A letter by Turkey’s ambassador to London challenged The Times newspaper for its one-sided view of the Armenian deaths in Ottoman Turkey in 1915, and for also presenting as “fact” those aspects of the issue long-discredited as propaganda.
The Times made the claims in an editorial piece titled ‘Genocide Denial’, which appeared in the paper on 3 June following Germany’s symbolic ‘genocide’ resolution passed the day before.
In his letter to the paper’s editor John Witherow, published in its entirety on 4 June, Ambassador Abdurrahman Bilgiç criticised The Times for “disregarding contested historical claims”, stating that genocide “can only be assessed by a competent court, not by random decisions by Parliaments”.
The Turkish ambassador’s letter highlighted the fact that documents which the paper cites as evidence, submitted by historian Aram Andonian as attributable to Talat Pasha, were in fact forged.

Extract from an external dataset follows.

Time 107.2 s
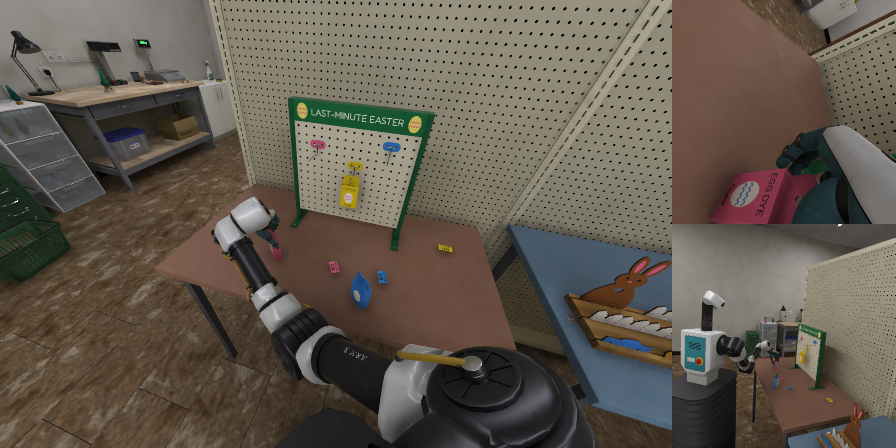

Ambassador Bilgiç said the documents had formed part of a concerted effort by Henry Morgenthau, the American Ambassador in Istanbul during the First World War, and his two Armenian secretaries, which included Andonian, to encourage the USA to join the war effort against the Turks.
Morgenthau’s “efforts to ‘make the Turk the worst being on earth’ was protested even by the Associated Press correspondent in Istanbul, as shown by distinguished American historian Heath Lowry,” said the Turkish ambassador.